What can be the implication on a the 30 days store message retention policy?

Probably out of scope, but wondering if such a mechanism can help sync older messages that are out of store with other nodes.

I am guessing the bandwidth overheard would be too great.

Well, the long store retention would still be necessary/helpful for time-based queries to catch up to real time after offline periods. This would still be by far the most efficient way to recover missed messages - i.e. detect any offline periods and perform a time-based query for the gap. The reliability mechanism above can be used though to eventually reach consistency by ensuring all “dependencies” (i.e. full causal history) for received messages have been met, iteratively. As long as you receive any message within a causality chain you can go back in history, causal dependency after causal dependency, until you reach the historical point to which you have synced previously. This may require an iterative query process which will be both slow and expensive, so it should preferably only be used for recent history and in cases where we didn’t detect offline periods.

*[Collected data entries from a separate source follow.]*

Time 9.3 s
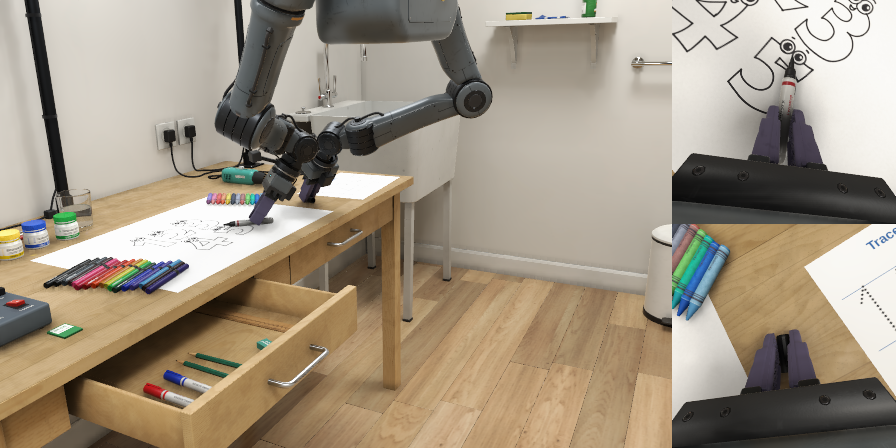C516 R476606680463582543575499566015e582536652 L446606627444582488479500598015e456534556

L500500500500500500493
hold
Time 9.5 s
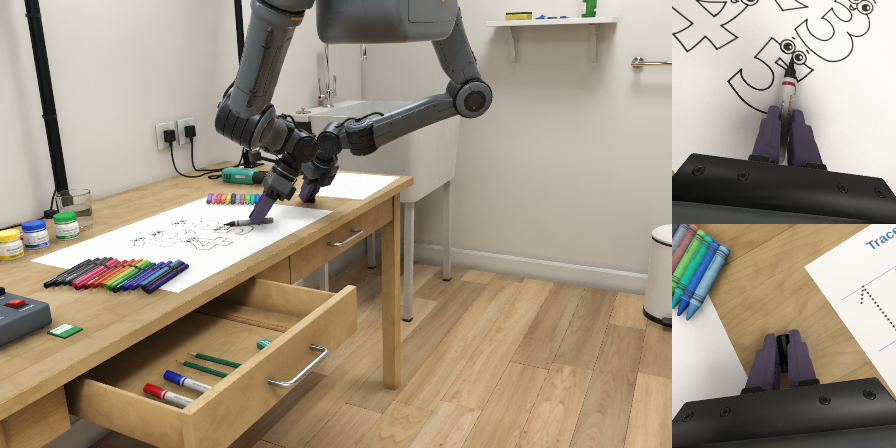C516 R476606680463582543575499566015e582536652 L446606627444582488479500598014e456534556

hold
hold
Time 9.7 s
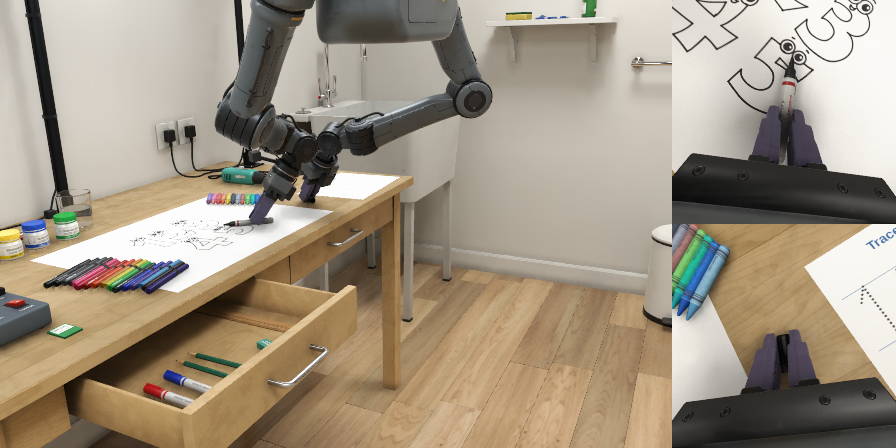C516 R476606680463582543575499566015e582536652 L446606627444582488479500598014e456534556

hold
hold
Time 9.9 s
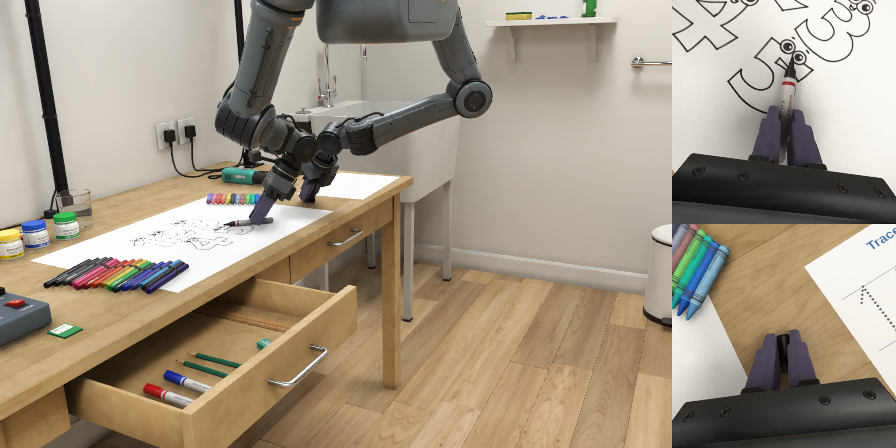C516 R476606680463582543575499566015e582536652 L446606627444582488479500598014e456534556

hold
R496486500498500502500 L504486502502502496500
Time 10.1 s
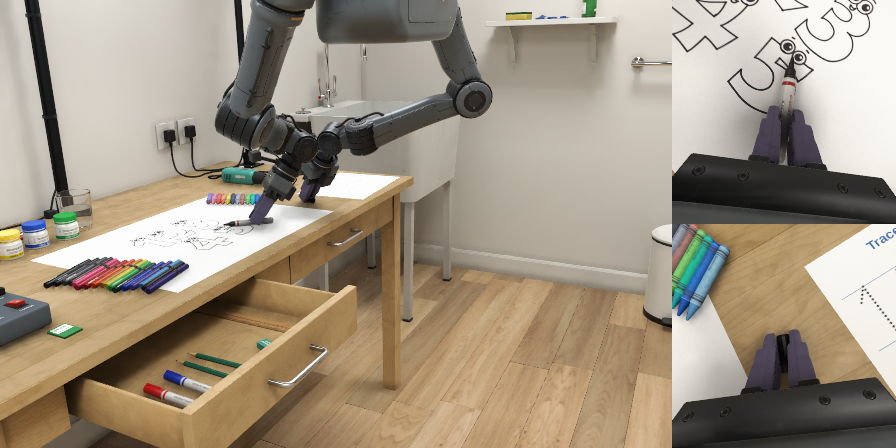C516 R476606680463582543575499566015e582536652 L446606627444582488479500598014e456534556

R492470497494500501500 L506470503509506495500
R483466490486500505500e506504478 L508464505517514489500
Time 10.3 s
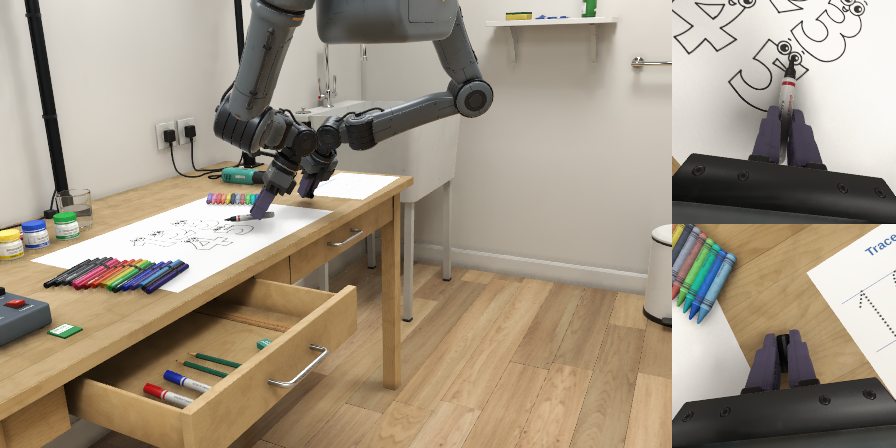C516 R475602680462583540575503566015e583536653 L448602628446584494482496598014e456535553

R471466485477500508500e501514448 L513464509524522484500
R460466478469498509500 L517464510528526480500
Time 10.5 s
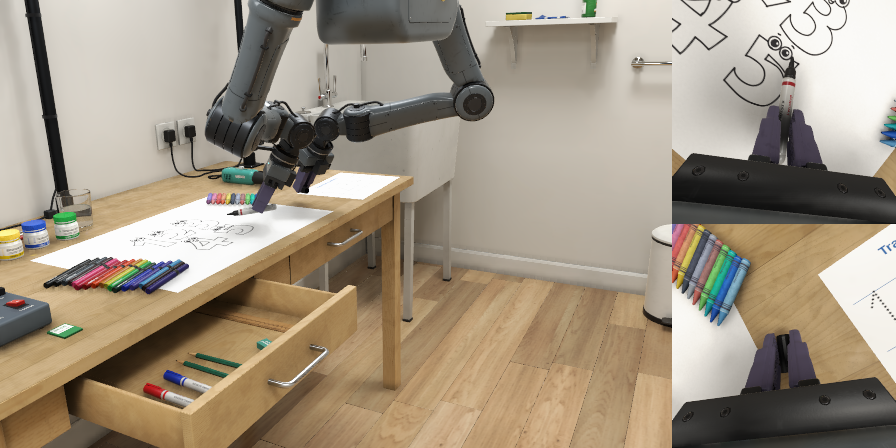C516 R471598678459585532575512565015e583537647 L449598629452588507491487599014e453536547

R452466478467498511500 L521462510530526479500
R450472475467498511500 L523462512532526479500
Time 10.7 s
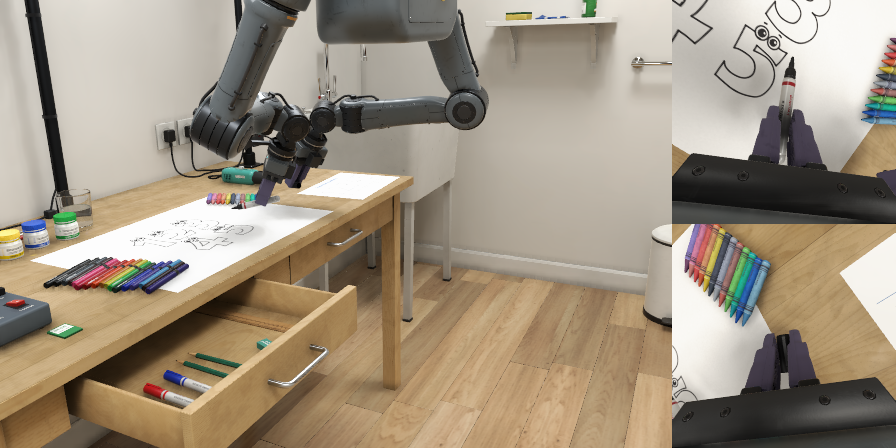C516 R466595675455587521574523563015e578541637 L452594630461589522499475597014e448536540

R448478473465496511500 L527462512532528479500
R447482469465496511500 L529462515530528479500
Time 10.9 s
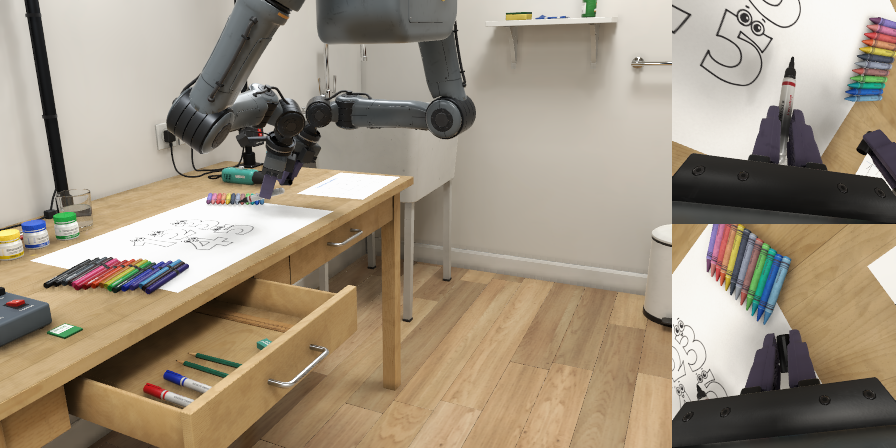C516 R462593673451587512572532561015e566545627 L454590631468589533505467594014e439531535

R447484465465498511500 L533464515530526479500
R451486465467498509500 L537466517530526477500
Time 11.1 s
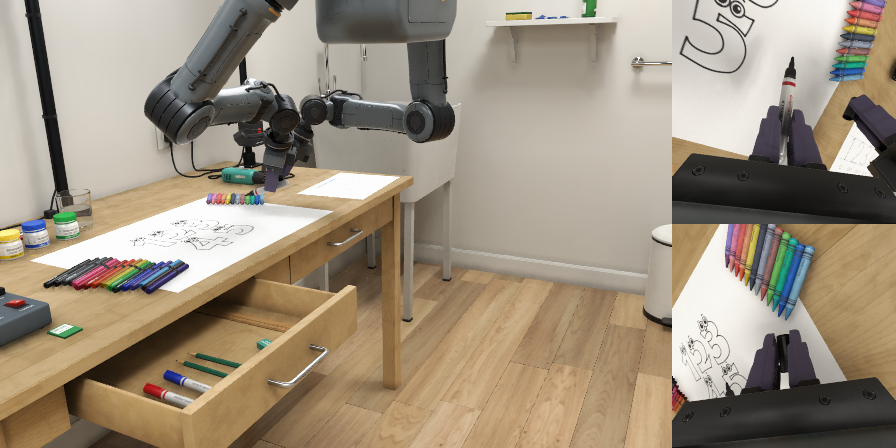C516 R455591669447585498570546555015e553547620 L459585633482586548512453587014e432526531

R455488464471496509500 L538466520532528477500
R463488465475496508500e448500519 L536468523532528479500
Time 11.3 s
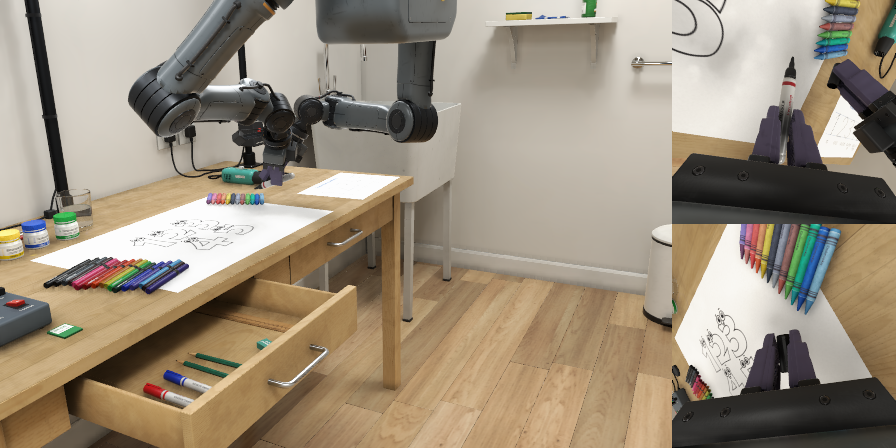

UPDATE: I do think it may be worth investigating a process that checks dependencies of all previously unchecked messages in the local log up to the “beginning of history” to ensure these have all their dependencies met. Large pages of messages received via time-based queries may or may not have complete causal histories. We could treat these chunks of historical logs as “unchecked” and only mark as “complete” when a parallel process has verified causal dependencies.

Another brief note on possible use of the bloom_filter per channel:

If we define a 1KB (8000 bit) filter with 4 hash functions, even with up to 500 message IDs in the filter for this channel we’ll still only have a ~0.2% false positive rate (1 in 400). The best strategy is probably for participants to recompute the bloom filter every t minutes, independently. It should then be possible to derive an ACK for sent messages with close to 100% confidence from positive inclusion in a number of received bloom filters - with this number determined by the number of items currently in the filter. However, the most useful use for the bloom_filter is likely going to be its ability to provide 100% confidence NACKs, with 100% confidence ACKs being message IDs included in causal histories of received messages. It will always be possible (though probably bad for scalability) to continue retransmitting messages until they’re included in a received causal history.